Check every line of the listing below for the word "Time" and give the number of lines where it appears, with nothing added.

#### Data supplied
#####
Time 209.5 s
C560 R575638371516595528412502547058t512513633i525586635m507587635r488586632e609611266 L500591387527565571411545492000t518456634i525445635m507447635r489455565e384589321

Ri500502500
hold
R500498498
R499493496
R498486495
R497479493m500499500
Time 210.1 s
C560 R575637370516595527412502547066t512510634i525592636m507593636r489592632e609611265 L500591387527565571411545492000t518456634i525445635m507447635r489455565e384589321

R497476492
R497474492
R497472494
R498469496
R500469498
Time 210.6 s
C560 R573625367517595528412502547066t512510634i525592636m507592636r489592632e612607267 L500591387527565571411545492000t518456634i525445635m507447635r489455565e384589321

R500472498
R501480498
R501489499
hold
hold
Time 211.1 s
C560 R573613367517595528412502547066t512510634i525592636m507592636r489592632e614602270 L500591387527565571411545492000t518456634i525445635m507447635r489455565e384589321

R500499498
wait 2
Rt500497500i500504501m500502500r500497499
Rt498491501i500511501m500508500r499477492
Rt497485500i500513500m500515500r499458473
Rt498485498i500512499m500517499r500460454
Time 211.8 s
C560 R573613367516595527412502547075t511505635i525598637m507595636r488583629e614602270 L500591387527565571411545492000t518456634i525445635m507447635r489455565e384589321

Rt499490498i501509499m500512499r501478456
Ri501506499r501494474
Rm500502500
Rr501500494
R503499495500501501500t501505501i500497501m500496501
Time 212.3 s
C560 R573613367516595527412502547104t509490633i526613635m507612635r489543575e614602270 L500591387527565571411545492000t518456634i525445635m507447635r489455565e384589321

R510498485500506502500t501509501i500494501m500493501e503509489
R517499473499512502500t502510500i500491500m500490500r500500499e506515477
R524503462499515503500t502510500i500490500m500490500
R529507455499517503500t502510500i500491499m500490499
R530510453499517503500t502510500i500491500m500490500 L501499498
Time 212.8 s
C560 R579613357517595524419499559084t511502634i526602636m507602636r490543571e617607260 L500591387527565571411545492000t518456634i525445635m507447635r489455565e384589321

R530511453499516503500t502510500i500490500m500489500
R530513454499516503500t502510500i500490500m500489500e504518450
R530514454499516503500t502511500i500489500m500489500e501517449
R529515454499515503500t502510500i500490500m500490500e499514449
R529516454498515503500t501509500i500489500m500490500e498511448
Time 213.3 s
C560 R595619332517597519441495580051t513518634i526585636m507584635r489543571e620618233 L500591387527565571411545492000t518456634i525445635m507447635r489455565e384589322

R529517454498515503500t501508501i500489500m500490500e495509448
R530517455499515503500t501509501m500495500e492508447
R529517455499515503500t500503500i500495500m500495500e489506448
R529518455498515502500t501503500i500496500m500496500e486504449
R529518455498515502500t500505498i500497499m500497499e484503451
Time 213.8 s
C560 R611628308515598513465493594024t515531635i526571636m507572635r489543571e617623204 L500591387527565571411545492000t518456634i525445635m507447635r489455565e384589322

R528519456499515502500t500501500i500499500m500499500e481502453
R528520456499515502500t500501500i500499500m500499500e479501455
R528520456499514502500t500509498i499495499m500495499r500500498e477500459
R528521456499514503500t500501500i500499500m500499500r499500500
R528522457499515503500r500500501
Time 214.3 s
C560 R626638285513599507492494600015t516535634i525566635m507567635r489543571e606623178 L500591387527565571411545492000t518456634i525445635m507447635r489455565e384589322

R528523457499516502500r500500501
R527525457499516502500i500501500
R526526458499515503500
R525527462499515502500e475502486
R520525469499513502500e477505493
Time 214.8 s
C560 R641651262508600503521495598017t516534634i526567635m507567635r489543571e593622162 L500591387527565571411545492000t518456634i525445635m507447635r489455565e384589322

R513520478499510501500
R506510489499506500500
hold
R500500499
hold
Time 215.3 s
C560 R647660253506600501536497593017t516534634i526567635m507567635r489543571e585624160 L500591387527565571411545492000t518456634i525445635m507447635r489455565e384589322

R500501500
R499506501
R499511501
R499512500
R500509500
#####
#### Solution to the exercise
12